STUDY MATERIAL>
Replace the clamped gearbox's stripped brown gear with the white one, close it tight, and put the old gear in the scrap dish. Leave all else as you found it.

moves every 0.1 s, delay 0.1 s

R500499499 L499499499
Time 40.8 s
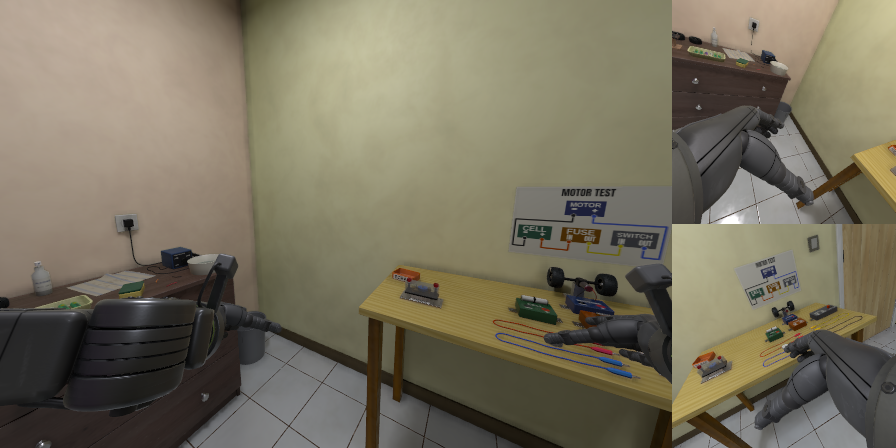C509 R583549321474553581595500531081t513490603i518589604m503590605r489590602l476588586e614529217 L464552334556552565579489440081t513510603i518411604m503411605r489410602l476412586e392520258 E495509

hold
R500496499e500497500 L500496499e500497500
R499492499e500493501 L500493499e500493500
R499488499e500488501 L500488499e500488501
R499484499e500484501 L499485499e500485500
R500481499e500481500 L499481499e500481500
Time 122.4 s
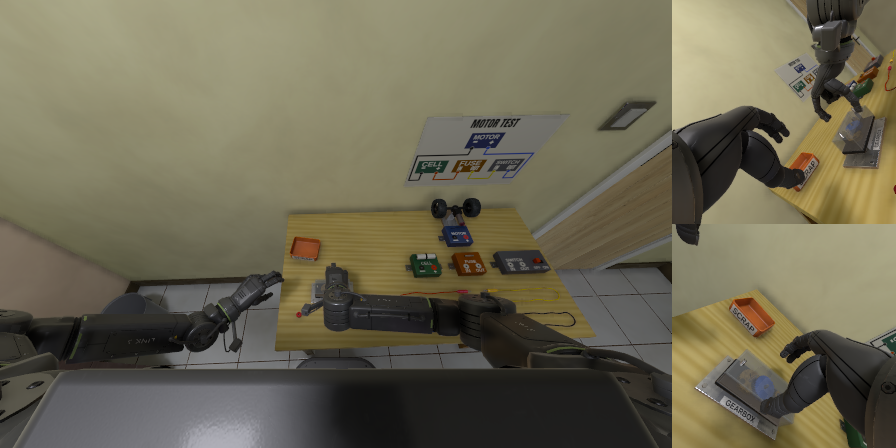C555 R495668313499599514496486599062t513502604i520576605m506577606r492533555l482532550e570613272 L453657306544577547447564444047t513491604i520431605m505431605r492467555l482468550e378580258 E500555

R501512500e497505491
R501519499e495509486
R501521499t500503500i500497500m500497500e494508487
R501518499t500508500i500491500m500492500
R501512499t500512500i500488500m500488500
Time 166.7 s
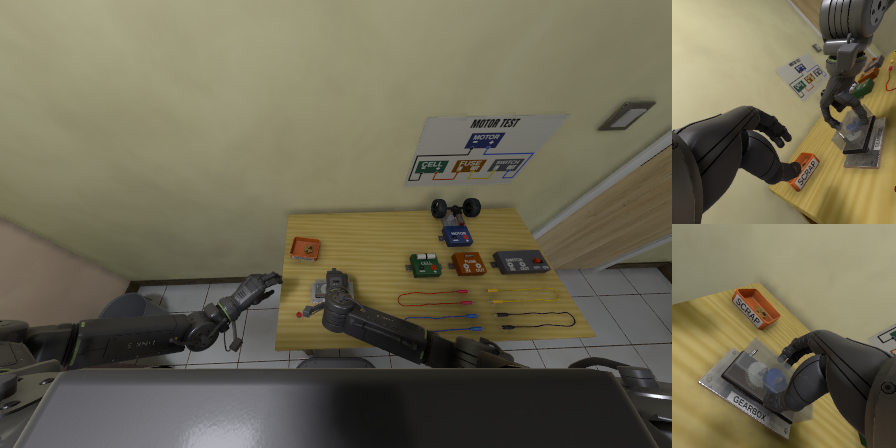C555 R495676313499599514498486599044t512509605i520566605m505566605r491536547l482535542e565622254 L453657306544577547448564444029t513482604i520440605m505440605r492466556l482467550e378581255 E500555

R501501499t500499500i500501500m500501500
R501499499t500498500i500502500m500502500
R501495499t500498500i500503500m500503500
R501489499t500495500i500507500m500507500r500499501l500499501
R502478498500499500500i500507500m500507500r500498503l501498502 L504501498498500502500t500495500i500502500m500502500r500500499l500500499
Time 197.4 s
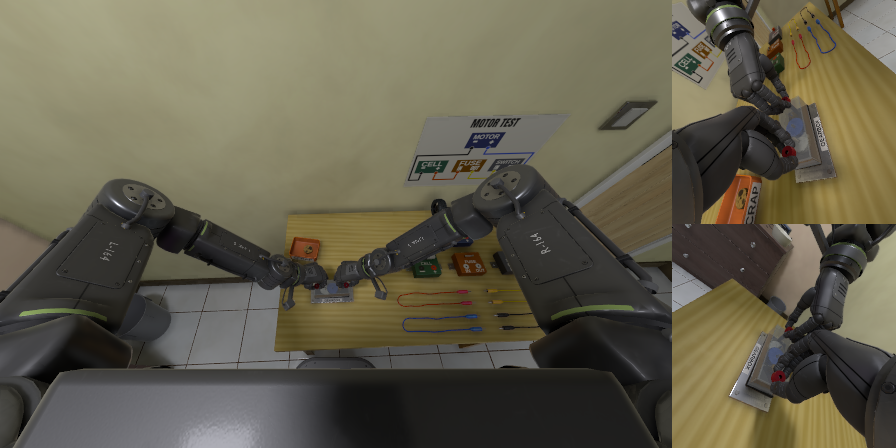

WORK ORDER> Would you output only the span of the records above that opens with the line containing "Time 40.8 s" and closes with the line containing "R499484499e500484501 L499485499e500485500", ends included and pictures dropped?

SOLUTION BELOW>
Time 40.8 s
C509 R583549321474553581595500531081t513490603i518589604m503590605r489590602l476588586e614529217 L464552334556552565579489440081t513510603i518411604m503411605r489410602l476412586e392520258 E495509

hold
R500496499e500497500 L500496499e500497500
R499492499e500493501 L500493499e500493500
R499488499e500488501 L500488499e500488501
R499484499e500484501 L499485499e500485500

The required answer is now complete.